Степка держался уверенно. Встречаясь глазами с знакомыми лицами, он усмехался, и когда судья, одергивая свой пестрый галстучек, приступил к допросу, Степка лениво и нехотя стал отвечать, презрительно улыбаясь.
Тысячная масса напряженно ловила каждое слово, и всякий раз, когда виляющий Степка пытался ускользнуть, она приходила в движение, и тогда в глухой шум толпы врезался тонкий беспомощный звон колокольчика.
Рябов сидел, отвернувшись к колонне, потемневший и сумрачный, стараясь глядеть в землю, под ноги, но со всех сторон его настигали сотни глаз, и он беспокойно ерзал на скамье.

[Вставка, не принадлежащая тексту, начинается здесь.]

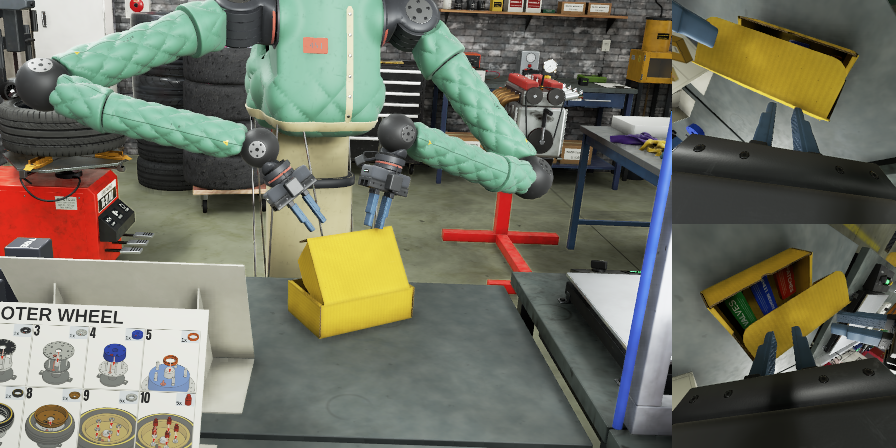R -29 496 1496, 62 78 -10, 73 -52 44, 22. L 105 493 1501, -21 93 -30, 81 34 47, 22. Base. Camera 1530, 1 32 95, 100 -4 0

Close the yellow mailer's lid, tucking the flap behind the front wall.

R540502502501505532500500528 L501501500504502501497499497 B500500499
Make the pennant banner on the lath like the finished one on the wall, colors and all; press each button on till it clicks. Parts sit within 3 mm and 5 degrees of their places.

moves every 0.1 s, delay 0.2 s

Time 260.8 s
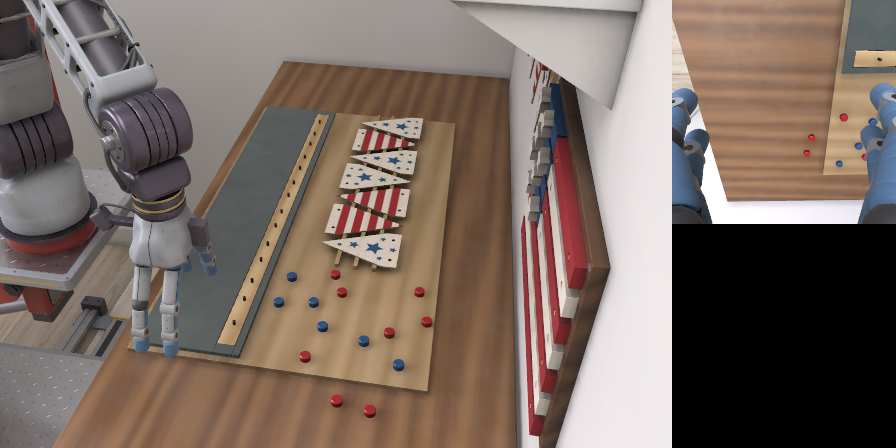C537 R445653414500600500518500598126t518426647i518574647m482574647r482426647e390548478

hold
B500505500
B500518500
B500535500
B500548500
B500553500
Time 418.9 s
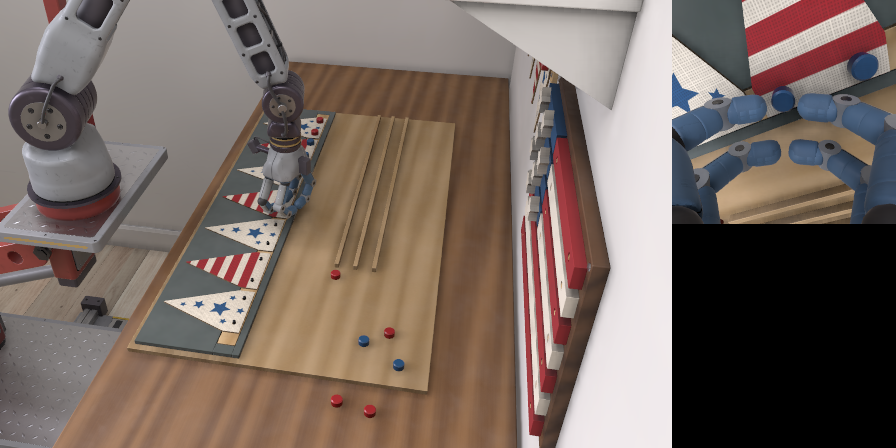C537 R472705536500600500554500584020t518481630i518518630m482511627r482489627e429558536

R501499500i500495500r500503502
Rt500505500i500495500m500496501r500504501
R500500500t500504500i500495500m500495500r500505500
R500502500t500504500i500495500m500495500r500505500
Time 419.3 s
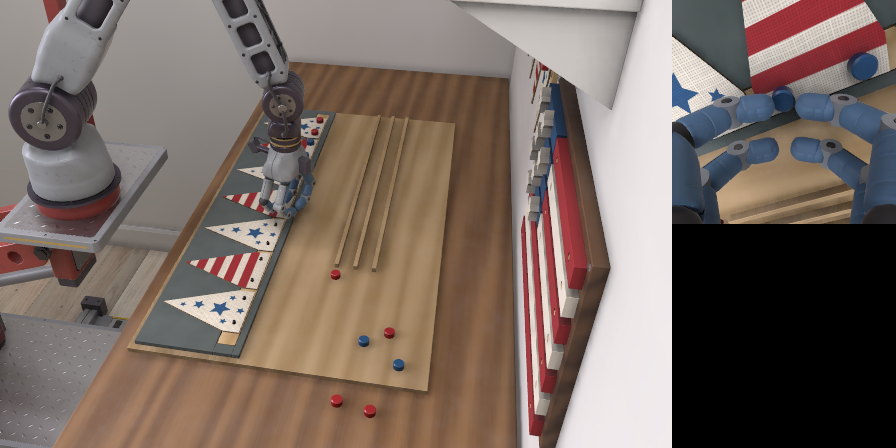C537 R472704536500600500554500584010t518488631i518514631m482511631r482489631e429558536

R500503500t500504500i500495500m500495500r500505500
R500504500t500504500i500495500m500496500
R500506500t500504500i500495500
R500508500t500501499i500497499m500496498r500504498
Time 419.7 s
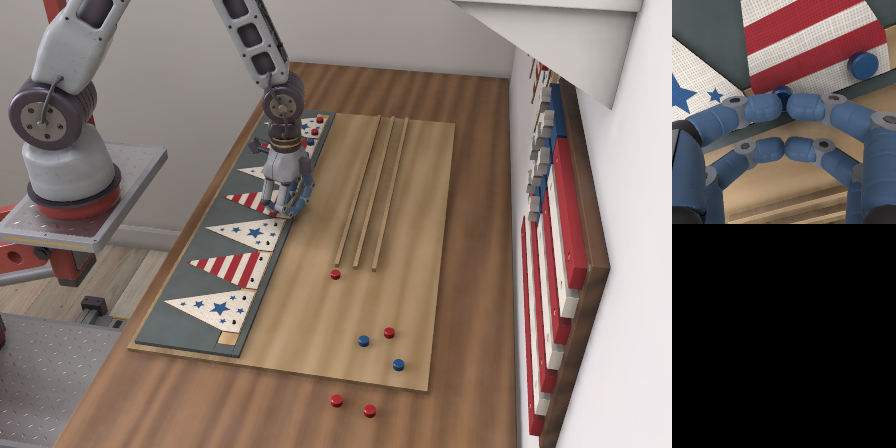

Горячкин волновался больше всех. Шевеля губами, он произносил про себя начало своей речи. Но слова исчезали, рассыпаясь, как песок. Храбрость его пропала. Он старался вспомнить разговор с Борькой, цеплялся за отдельные возникшие в памяти мысли. Метались отрывки фраз, Горячкин лихорадочно ловил их.
«…Промфинплан… первое дело… Пролетарский суд должон разобраться… Раздельная формовка, действительно… Пятилетка без горшков немыслима…»
Неожиданно он увидел в толпе веселую борькину рожицу, и ему стало стыдно за свое малодушие.
«…Я ему сейчас сказану… Ишь, желторотый!»
Горячкину вдруг кинулся в глаза прежний, давно, казалось, умерший цех. Вот под окном десятилетним мальчиком он впервые начал свою заводскую жизнь. Через весь цех таскал он на весы отлитые горшки и снова переносил их обратно: «тяжелы, сдай так, чтоб средний вес вышел». Вон там, на завороте, ему накостылял шею мастер, и он плакал черными слезами.
И, когда Горячкину дали слово, он обо всем этом и рассказал.
— Вместе, чай, с Парфенычем… с Рябовым, извините, тут свою жизнь провели. И он понимать должон… Он все ж-таки горя хлебнул. Ну, а этот, — он ткнул пальцем в сторону Степки, — этот потерял совесть. Фальшивый человек он. Он как чугун заливал Анохе? Да ты што глаза свои прячешь бесстыжие?